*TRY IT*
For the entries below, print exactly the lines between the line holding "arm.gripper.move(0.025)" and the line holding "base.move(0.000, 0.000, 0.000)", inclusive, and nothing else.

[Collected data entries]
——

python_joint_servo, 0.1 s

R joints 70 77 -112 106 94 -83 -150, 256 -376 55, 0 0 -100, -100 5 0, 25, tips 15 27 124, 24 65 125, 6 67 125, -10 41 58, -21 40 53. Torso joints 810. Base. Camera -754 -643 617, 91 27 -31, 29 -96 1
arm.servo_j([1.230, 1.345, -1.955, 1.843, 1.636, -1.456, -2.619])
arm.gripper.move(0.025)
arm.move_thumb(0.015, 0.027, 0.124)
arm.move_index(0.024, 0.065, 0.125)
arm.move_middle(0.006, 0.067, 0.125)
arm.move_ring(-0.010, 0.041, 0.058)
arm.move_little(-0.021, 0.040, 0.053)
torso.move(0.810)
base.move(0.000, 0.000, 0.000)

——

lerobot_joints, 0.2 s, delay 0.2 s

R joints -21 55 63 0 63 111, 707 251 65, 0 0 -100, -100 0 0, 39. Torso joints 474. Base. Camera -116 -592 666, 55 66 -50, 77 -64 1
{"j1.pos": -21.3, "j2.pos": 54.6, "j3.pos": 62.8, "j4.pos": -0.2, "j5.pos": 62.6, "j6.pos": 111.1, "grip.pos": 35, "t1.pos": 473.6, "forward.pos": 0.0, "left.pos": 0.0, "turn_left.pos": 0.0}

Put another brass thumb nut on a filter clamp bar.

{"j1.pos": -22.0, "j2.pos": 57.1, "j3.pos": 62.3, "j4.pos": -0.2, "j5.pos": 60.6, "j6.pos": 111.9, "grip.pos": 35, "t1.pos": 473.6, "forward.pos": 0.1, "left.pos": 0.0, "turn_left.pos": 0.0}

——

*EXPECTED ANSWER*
arm.gripper.move(0.025)
arm.move_thumb(0.015, 0.027, 0.124)
arm.move_index(0.024, 0.065, 0.125)
arm.move_middle(0.006, 0.067, 0.125)
arm.move_ring(-0.010, 0.041, 0.058)
arm.move_little(-0.021, 0.040, 0.053)
torso.move(0.810)
base.move(0.000, 0.000, 0.000)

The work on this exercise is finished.